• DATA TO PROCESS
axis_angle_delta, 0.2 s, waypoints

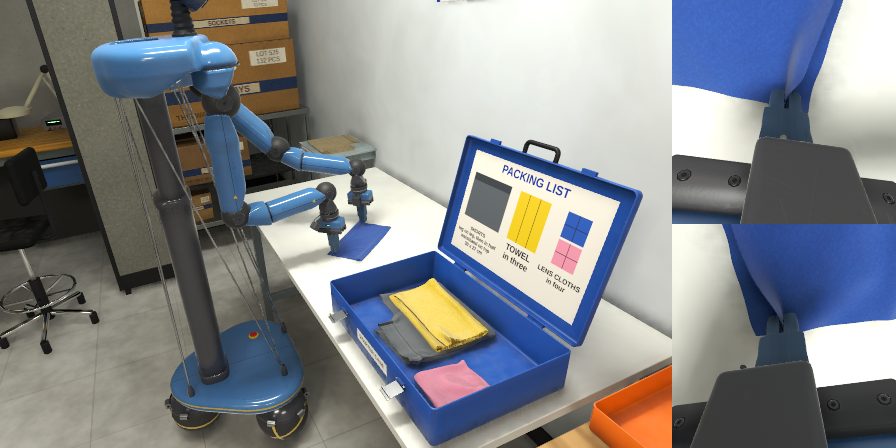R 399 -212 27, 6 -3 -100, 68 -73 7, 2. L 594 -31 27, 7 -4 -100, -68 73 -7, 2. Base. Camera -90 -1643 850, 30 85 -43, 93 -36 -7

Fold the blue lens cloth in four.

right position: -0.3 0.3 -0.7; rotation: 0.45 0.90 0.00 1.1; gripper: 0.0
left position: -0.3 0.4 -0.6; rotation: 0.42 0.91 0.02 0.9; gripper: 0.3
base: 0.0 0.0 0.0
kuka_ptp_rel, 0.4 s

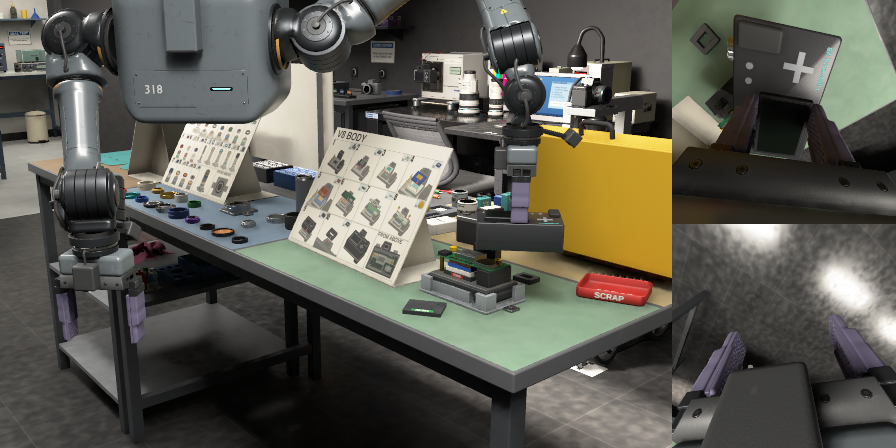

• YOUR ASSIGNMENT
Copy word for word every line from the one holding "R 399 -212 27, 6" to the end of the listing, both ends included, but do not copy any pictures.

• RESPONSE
R 399 -212 27, 6 -3 -100, 68 -73 7, 2. L 594 -31 27, 7 -4 -100, -68 73 -7, 2. Base. Camera -90 -1643 850, 30 85 -43, 93 -36 -7

Fold the blue lens cloth in four.

right position: -0.3 0.3 -0.7; rotation: 0.45 0.90 0.00 1.1; gripper: 0.0
left position: -0.3 0.4 -0.6; rotation: 0.42 0.91 0.02 0.9; gripper: 0.3
base: 0.0 0.0 0.0
kuka_ptp_rel, 0.4 s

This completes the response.